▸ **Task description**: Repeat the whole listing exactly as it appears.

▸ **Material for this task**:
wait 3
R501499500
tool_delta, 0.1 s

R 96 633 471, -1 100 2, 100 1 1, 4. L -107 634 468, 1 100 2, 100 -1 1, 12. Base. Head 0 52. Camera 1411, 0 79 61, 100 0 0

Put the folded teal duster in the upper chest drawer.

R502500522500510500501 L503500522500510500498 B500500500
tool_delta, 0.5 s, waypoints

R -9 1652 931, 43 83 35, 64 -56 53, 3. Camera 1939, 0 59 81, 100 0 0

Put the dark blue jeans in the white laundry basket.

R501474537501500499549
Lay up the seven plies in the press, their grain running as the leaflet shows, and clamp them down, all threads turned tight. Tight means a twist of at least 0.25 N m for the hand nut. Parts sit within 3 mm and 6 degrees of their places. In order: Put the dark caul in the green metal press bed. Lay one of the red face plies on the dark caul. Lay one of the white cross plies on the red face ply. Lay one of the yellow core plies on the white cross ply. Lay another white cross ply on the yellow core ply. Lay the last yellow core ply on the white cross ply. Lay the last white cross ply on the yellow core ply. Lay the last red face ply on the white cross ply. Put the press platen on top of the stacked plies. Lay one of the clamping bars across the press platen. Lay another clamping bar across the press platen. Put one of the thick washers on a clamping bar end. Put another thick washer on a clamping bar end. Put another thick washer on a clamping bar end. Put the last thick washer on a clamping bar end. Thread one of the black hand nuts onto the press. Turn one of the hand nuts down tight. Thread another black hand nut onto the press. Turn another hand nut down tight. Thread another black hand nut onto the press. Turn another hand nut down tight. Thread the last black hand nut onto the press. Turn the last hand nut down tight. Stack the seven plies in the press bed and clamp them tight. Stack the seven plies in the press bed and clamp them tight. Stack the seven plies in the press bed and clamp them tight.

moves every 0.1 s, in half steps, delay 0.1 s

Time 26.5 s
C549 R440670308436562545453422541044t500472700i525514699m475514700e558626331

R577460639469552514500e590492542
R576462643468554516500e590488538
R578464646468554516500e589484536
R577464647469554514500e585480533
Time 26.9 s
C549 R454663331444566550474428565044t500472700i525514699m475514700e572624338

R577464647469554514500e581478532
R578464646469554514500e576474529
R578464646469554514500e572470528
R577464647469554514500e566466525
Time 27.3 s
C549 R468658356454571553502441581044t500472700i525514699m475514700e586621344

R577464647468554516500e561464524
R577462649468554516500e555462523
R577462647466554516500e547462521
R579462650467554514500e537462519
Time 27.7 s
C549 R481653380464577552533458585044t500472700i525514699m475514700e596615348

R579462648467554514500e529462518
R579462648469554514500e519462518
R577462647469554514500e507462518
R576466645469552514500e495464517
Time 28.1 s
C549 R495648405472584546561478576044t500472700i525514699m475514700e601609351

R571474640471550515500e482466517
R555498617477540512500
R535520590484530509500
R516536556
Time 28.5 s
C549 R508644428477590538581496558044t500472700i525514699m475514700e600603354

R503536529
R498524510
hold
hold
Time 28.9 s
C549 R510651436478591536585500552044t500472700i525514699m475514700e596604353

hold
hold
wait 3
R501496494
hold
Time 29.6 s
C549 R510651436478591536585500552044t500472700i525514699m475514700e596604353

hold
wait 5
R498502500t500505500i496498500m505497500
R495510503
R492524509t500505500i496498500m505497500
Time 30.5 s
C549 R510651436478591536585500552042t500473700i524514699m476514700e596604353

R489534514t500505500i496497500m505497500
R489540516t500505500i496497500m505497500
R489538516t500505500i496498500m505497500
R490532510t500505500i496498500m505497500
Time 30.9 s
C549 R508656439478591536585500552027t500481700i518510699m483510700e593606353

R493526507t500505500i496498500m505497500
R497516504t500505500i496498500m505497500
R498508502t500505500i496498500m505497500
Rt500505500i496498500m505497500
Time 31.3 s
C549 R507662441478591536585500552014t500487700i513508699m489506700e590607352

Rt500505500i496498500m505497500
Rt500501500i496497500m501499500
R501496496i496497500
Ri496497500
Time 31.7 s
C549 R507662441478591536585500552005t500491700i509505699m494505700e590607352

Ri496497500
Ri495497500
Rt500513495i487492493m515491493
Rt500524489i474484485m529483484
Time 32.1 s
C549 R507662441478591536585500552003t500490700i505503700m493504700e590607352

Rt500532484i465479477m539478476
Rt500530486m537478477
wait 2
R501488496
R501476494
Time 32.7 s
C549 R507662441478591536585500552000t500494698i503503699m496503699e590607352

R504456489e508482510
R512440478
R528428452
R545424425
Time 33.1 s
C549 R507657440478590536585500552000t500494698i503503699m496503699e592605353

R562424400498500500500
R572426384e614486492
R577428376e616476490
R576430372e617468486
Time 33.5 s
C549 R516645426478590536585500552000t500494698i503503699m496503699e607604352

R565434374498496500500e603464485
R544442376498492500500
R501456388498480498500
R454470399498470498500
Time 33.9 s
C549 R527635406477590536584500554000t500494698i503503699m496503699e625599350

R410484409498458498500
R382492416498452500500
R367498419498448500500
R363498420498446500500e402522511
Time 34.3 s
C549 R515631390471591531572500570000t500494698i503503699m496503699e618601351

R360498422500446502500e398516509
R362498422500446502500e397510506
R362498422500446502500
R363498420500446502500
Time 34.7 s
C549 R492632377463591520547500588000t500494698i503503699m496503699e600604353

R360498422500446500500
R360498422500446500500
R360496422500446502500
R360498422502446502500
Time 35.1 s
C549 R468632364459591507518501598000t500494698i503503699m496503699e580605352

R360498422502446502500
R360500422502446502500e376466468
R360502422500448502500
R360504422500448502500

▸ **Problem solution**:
wait 3
R501499500
tool_delta, 0.1 s

R 96 633 471, -1 100 2, 100 1 1, 4. L -107 634 468, 1 100 2, 100 -1 1, 12. Base. Head 0 52. Camera 1411, 0 79 61, 100 0 0

Put the folded teal duster in the upper chest drawer.

R502500522500510500501 L503500522500510500498 B500500500
tool_delta, 0.5 s, waypoints

R -9 1652 931, 43 83 35, 64 -56 53, 3. Camera 1939, 0 59 81, 100 0 0

Put the dark blue jeans in the white laundry basket.

R501474537501500499549
Lay up the seven plies in the press, their grain running as the leaflet shows, and clamp them down, all threads turned tight. Tight means a twist of at least 0.25 N m for the hand nut. Parts sit within 3 mm and 6 degrees of their places. In order: Put the dark caul in the green metal press bed. Lay one of the red face plies on the dark caul. Lay one of the white cross plies on the red face ply. Lay one of the yellow core plies on the white cross ply. Lay another white cross ply on the yellow core ply. Lay the last yellow core ply on the white cross ply. Lay the last white cross ply on the yellow core ply. Lay the last red face ply on the white cross ply. Put the press platen on top of the stacked plies. Lay one of the clamping bars across the press platen. Lay another clamping bar across the press platen. Put one of the thick washers on a clamping bar end. Put another thick washer on a clamping bar end. Put another thick washer on a clamping bar end. Put the last thick washer on a clamping bar end. Thread one of the black hand nuts onto the press. Turn one of the hand nuts down tight. Thread another black hand nut onto the press. Turn another hand nut down tight. Thread another black hand nut onto the press. Turn another hand nut down tight. Thread the last black hand nut onto the press. Turn the last hand nut down tight. Stack the seven plies in the press bed and clamp them tight. Stack the seven plies in the press bed and clamp them tight. Stack the seven plies in the press bed and clamp them tight.

moves every 0.1 s, in half steps, delay 0.1 s

Time 26.5 s
C549 R440670308436562545453422541044t500472700i525514699m475514700e558626331

R577460639469552514500e590492542
R576462643468554516500e590488538
R578464646468554516500e589484536
R577464647469554514500e585480533
Time 26.9 s
C549 R454663331444566550474428565044t500472700i525514699m475514700e572624338

R577464647469554514500e581478532
R578464646469554514500e576474529
R578464646469554514500e572470528
R577464647469554514500e566466525
Time 27.3 s
C549 R468658356454571553502441581044t500472700i525514699m475514700e586621344

R577464647468554516500e561464524
R577462649468554516500e555462523
R577462647466554516500e547462521
R579462650467554514500e537462519
Time 27.7 s
C549 R481653380464577552533458585044t500472700i525514699m475514700e596615348

R579462648467554514500e529462518
R579462648469554514500e519462518
R577462647469554514500e507462518
R576466645469552514500e495464517
Time 28.1 s
C549 R495648405472584546561478576044t500472700i525514699m475514700e601609351

R571474640471550515500e482466517
R555498617477540512500
R535520590484530509500
R516536556
Time 28.5 s
C549 R508644428477590538581496558044t500472700i525514699m475514700e600603354

R503536529
R498524510
hold
hold
Time 28.9 s
C549 R510651436478591536585500552044t500472700i525514699m475514700e596604353

hold
hold
wait 3
R501496494
hold
Time 29.6 s
C549 R510651436478591536585500552044t500472700i525514699m475514700e596604353

hold
wait 5
R498502500t500505500i496498500m505497500
R495510503
R492524509t500505500i496498500m505497500
Time 30.5 s
C549 R510651436478591536585500552042t500473700i524514699m476514700e596604353

R489534514t500505500i496497500m505497500
R489540516t500505500i496497500m505497500
R489538516t500505500i496498500m505497500
R490532510t500505500i496498500m505497500
Time 30.9 s
C549 R508656439478591536585500552027t500481700i518510699m483510700e593606353

R493526507t500505500i496498500m505497500
R497516504t500505500i496498500m505497500
R498508502t500505500i496498500m505497500
Rt500505500i496498500m505497500
Time 31.3 s
C549 R507662441478591536585500552014t500487700i513508699m489506700e590607352

Rt500505500i496498500m505497500
Rt500501500i496497500m501499500
R501496496i496497500
Ri496497500
Time 31.7 s
C549 R507662441478591536585500552005t500491700i509505699m494505700e590607352

Ri496497500
Ri495497500
Rt500513495i487492493m515491493
Rt500524489i474484485m529483484
Time 32.1 s
C549 R507662441478591536585500552003t500490700i505503700m493504700e590607352

Rt500532484i465479477m539478476
Rt500530486m537478477
wait 2
R501488496
R501476494
Time 32.7 s
C549 R507662441478591536585500552000t500494698i503503699m496503699e590607352

R504456489e508482510
R512440478
R528428452
R545424425
Time 33.1 s
C549 R507657440478590536585500552000t500494698i503503699m496503699e592605353

R562424400498500500500
R572426384e614486492
R577428376e616476490
R576430372e617468486
Time 33.5 s
C549 R516645426478590536585500552000t500494698i503503699m496503699e607604352

R565434374498496500500e603464485
R544442376498492500500
R501456388498480498500
R454470399498470498500
Time 33.9 s
C549 R527635406477590536584500554000t500494698i503503699m496503699e625599350

R410484409498458498500
R382492416498452500500
R367498419498448500500
R363498420498446500500e402522511
Time 34.3 s
C549 R515631390471591531572500570000t500494698i503503699m496503699e618601351

R360498422500446502500e398516509
R362498422500446502500e397510506
R362498422500446502500
R363498420500446502500
Time 34.7 s
C549 R492632377463591520547500588000t500494698i503503699m496503699e600604353

R360498422500446500500
R360498422500446500500
R360496422500446502500
R360498422502446502500
Time 35.1 s
C549 R468632364459591507518501598000t500494698i503503699m496503699e580605352

R360498422502446502500
R360500422502446502500e376466468
R360502422500448502500
R360504422500448502500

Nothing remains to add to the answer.